Academic journal article Annals of Management Science

# Computing a Hybrid Preconditioner Approach to Solve the Linear Systems Arising from Interior Point Methods for Linear Programming Using the Conjugate Gradient Method

## Article excerpt

(ProQuest: ... denotes formulae omitted.)

1. Introduction

The development of sophisticated software to solve linear optimization problems by interior point methods has started since the early works on this subject. There are three main research lines aimed at improving the efficiency of such methods for solving large-scale problems: reduction of the total number of iterations, techniques to obtain a fast iteration and specific methods for particular classes of problems.

This work addresses the second one. Iterative methods are used to solve the linear systems of equations which are the most expensive step at each iteration of interior point methods. Since such systems are very ill-conditioned near a solution, the design of specially tailored preconditioners is an important implementation issue. On the other hand, since the early linear systems do not present the same features, it is advisable to adopt hybrid preconditioners that begin as a generic preconditioner and adapt during the course of the iteration, becoming ever more specialized as convergence takes place (Bocanegra et al., 2007).

During the initial iterations a controlled Cholesky factorization is adopted (Campos & Birkett, 1998). Its major advantage is the control parameter that allows the preconditioner to vary all way from a diagonal preconditioner to the full Cholesky factorization, if desired. At the onset of convergence, a splitting preconditioner is used (Oliveira & Sorensen, 2005). Its major advantage is its excellent behavior near a solution of the linear program. However, this desirable feature has a price: the preconditioner could be very expensive to compute. A careful implementation must be performed in order to achieve competitive numerical results regarding both: speed and robustness. An effective implementation of the splitting preconditioner depends crucially upon finding a suitable set of linearly independent columns to form a nonsingular matrix, to be factored, from the constraint matrix.

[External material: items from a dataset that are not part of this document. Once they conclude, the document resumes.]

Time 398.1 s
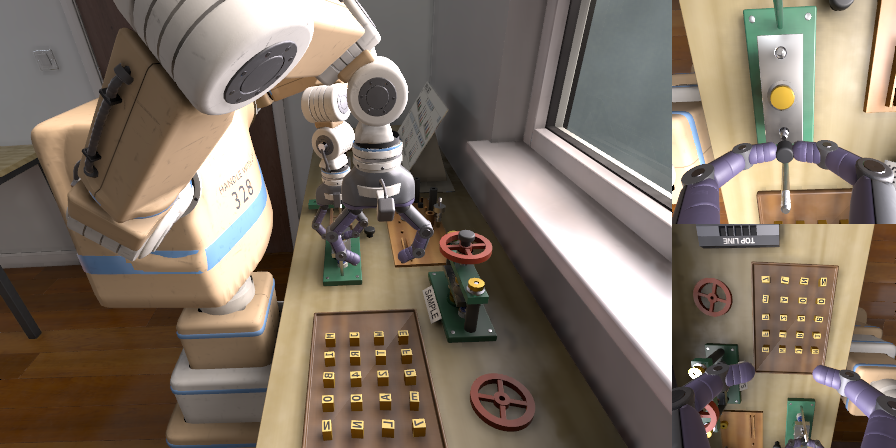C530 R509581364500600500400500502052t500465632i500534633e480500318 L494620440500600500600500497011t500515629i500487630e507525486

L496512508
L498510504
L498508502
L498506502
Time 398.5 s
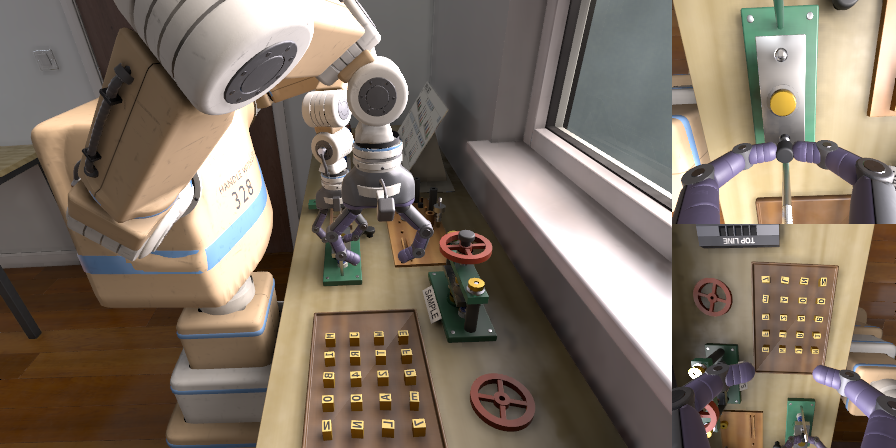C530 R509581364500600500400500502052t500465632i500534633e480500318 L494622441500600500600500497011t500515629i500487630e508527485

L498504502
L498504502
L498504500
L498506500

There are several techniques for finding such a set of columns such as the delayed update form for the LU factorization, the symbolic dependent columns, the symbolic independent columns, the combination of symbolic dependent and independent columns and strongly connected components. Some are well known and already applied in other contexts (Coleman & Pothen, 1987; Duff & Reid, 1986; El-Bakry et al., 1994). Others were developed to compute the splitting preconditioner (Oliveira, 1997; Oliveira & Sorensen, 2005). Among the techniques used is the study of the nonzero structure of the constraint matrix to speed up the numerical factorization, such as using key columns, symbolically dependent and independent columns, finding strongly connected components (Oliveira & Sorensen, 2005). Other implementation issues, include ways for changing preconditioners, are also discussed in (Ghidini et al., 2012; Velazco et al., 2010).

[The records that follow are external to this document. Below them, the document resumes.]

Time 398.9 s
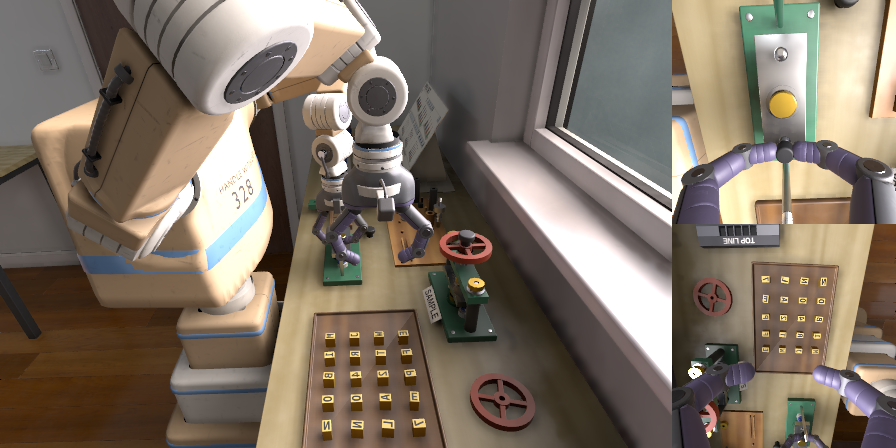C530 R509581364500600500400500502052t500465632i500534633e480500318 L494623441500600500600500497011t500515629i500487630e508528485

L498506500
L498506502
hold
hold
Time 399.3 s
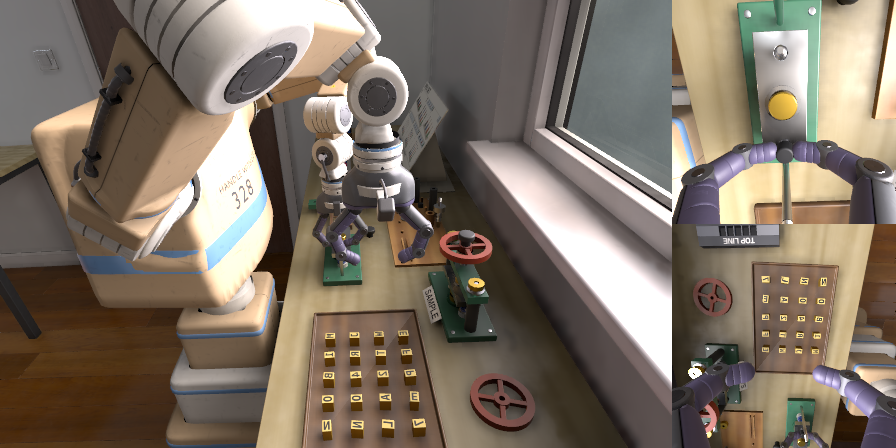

The choice of the controlled factorization is justified due to the possibility of computing an inexpensive preconditioner in the initial interior point iterations and, as the linear systems become more ill conditioned, the controlled preconditioner can be improved with just the change of a parameter value. Numerical experiments illustrating the effectiveness of such strategies in order to solve large scale linear programming problems are presented in Bocanegra et al. (2007) and Velazco et al. (2010).

This work is organized as follows: Section 2 presents the predictor-corrector interior point method, defines its search directions and explains how to solve the resulting linear systems of equations. The controlled Cholesky factorization and splitting preconditioners are discussed in this section. Sections 3 and 4 study several techniques in order to achieve an efficient implementation of the splitting preconditioner. In Section 5 the numerical experiments are shown and discussed. Conclusions follow in Section 6. …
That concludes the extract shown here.